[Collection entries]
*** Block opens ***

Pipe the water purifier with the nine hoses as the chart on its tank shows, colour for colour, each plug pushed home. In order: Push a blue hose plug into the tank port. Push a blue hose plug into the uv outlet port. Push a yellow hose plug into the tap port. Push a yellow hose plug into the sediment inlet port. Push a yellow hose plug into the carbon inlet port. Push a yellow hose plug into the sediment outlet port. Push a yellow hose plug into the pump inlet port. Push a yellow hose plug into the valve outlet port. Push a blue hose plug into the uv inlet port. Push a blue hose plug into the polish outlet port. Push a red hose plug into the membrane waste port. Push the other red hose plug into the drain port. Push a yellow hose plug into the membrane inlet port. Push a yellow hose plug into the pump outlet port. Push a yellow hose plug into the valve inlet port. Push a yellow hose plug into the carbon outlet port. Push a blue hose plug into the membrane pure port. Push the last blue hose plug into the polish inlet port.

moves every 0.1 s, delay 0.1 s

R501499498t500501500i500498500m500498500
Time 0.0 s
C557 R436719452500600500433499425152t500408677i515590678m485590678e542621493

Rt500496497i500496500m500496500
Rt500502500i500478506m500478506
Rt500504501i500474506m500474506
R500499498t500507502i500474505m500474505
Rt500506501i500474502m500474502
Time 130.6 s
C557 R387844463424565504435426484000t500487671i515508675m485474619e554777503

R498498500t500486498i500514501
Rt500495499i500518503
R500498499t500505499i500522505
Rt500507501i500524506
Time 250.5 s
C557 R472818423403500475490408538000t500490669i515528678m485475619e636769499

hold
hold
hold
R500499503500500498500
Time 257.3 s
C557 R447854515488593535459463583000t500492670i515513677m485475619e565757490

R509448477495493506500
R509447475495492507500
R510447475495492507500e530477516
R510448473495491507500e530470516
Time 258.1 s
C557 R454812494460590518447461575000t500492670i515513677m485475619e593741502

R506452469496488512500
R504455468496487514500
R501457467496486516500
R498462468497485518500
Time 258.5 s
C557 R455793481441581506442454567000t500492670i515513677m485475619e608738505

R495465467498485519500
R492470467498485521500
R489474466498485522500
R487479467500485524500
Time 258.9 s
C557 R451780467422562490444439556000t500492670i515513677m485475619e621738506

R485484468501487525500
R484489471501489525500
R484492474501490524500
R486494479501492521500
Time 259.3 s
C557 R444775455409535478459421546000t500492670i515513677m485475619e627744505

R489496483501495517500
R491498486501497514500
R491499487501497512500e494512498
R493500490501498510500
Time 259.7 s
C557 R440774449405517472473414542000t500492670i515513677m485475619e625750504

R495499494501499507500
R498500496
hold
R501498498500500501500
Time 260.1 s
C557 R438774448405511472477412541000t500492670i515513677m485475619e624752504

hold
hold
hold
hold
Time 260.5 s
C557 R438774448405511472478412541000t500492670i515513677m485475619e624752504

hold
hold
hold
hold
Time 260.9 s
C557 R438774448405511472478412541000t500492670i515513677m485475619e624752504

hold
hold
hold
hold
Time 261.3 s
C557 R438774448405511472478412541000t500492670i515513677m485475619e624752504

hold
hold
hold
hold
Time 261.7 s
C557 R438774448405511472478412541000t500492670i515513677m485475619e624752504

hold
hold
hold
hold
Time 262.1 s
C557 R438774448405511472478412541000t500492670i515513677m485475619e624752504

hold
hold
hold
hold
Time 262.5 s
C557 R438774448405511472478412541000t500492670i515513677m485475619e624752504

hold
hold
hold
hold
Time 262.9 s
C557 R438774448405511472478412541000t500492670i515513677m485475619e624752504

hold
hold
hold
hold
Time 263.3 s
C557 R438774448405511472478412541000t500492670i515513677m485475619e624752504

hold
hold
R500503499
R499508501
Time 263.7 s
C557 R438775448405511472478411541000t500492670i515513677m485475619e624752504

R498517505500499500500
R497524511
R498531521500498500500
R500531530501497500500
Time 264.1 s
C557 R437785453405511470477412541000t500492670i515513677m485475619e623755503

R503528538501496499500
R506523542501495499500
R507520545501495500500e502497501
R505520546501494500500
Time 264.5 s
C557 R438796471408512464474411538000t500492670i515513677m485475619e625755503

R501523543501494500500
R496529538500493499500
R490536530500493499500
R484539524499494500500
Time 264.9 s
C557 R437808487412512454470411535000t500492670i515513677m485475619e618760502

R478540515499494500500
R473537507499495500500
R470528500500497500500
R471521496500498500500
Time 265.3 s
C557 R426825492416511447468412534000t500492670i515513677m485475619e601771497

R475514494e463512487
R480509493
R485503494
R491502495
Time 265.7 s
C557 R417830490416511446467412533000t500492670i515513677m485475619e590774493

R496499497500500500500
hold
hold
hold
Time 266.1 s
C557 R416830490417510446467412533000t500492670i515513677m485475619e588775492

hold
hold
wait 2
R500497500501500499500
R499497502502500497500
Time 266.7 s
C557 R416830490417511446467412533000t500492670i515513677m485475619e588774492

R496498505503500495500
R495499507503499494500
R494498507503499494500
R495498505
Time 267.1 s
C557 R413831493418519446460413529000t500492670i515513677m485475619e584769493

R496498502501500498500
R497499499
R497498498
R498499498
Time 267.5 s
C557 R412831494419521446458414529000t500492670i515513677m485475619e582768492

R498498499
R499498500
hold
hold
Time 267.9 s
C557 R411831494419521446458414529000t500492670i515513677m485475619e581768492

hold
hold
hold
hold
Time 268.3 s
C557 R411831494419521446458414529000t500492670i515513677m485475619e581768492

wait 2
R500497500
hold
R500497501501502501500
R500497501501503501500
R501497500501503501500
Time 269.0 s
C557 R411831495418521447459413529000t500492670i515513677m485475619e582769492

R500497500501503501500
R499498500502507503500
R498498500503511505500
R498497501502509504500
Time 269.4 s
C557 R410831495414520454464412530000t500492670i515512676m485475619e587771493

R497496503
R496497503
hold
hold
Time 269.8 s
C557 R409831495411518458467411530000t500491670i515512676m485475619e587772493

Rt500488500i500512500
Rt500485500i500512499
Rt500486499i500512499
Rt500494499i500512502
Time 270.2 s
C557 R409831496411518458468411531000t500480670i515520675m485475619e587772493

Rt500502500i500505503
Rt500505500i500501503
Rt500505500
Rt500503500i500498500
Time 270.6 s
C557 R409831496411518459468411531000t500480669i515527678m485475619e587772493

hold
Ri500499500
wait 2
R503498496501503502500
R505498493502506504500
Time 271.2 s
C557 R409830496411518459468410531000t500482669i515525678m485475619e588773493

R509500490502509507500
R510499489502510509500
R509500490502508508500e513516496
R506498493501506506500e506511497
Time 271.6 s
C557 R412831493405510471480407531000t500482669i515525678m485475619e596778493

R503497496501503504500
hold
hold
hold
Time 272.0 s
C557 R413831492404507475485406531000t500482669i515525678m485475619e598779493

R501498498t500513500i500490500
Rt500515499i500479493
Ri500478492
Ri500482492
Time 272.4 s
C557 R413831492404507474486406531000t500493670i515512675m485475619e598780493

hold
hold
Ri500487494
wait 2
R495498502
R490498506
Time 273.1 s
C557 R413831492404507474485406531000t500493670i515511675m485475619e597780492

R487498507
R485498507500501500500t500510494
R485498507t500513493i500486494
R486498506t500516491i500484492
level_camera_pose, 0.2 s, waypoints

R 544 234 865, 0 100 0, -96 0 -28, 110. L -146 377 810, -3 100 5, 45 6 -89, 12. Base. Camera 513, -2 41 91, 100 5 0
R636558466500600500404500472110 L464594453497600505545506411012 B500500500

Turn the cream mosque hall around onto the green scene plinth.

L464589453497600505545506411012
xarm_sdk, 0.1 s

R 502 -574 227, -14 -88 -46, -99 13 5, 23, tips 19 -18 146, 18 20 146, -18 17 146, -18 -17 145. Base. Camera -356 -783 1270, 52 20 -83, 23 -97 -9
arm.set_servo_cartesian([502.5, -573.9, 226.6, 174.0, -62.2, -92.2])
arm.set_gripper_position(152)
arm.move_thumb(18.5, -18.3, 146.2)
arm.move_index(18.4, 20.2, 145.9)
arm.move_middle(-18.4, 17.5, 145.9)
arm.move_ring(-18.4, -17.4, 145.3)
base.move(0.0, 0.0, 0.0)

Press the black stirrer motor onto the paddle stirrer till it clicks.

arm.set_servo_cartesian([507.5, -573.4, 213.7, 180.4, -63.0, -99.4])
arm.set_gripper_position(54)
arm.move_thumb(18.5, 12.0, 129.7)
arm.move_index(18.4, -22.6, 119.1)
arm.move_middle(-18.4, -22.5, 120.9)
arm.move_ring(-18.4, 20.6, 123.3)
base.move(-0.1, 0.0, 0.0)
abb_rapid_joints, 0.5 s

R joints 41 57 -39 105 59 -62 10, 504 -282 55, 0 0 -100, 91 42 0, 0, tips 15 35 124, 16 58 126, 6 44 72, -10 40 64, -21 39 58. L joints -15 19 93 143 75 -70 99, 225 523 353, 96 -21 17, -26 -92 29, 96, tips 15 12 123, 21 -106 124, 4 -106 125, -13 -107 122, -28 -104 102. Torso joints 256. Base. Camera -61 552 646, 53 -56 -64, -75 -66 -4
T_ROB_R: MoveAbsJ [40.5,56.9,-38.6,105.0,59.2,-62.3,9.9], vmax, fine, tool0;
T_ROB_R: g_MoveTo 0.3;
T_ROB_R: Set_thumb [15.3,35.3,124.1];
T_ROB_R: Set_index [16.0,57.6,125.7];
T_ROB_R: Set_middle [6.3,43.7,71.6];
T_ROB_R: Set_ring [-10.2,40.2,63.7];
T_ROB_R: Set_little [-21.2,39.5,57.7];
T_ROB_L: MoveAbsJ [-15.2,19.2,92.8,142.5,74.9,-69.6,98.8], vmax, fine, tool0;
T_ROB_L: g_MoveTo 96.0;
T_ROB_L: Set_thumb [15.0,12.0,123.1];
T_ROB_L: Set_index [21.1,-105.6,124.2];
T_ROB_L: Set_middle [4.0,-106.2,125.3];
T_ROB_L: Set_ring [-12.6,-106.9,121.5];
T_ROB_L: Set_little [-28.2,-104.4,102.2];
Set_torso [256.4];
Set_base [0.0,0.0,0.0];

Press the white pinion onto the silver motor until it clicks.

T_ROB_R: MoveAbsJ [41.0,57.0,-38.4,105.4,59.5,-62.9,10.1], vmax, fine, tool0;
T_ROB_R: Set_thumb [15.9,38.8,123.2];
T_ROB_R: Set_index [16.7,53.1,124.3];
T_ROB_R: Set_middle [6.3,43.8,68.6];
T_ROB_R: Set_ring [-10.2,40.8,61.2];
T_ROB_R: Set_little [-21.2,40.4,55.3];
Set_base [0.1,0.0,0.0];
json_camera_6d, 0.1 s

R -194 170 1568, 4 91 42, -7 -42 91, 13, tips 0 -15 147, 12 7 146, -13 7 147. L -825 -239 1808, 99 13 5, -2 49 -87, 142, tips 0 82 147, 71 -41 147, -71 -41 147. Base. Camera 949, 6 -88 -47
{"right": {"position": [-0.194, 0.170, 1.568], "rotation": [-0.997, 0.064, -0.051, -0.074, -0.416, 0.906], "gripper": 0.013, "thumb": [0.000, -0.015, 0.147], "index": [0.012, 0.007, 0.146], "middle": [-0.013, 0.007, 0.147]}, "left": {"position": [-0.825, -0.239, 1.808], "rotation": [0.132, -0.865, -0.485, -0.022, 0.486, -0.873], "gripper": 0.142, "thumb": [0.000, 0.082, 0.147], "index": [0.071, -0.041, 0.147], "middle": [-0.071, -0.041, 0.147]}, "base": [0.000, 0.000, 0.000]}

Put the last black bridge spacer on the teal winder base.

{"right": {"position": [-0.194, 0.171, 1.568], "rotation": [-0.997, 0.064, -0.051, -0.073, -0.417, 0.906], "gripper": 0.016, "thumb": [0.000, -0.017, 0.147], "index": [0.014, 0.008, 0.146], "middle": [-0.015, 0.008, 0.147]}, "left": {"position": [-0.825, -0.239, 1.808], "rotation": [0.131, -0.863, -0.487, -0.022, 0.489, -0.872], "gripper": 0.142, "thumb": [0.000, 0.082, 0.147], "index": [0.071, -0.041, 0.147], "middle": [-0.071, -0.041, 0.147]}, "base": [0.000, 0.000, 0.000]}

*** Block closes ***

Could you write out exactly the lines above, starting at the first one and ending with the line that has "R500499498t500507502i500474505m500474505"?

Pipe the water purifier with the nine hoses as the chart on its tank shows, colour for colour, each plug pushed home. In order: Push a blue hose plug into the tank port. Push a blue hose plug into the uv outlet port. Push a yellow hose plug into the tap port. Push a yellow hose plug into the sediment inlet port. Push a yellow hose plug into the carbon inlet port. Push a yellow hose plug into the sediment outlet port. Push a yellow hose plug into the pump inlet port. Push a yellow hose plug into the valve outlet port. Push a blue hose plug into the uv inlet port. Push a blue hose plug into the polish outlet port. Push a red hose plug into the membrane waste port. Push the other red hose plug into the drain port. Push a yellow hose plug into the membrane inlet port. Push a yellow hose plug into the pump outlet port. Push a yellow hose plug into the valve inlet port. Push a yellow hose plug into the carbon outlet port. Push a blue hose plug into the membrane pure port. Push the last blue hose plug into the polish inlet port.

moves every 0.1 s, delay 0.1 s

R501499498t500501500i500498500m500498500
Time 0.0 s
C557 R436719452500600500433499425152t500408677i515590678m485590678e542621493

Rt500496497i500496500m500496500
Rt500502500i500478506m500478506
Rt500504501i500474506m500474506
R500499498t500507502i500474505m500474505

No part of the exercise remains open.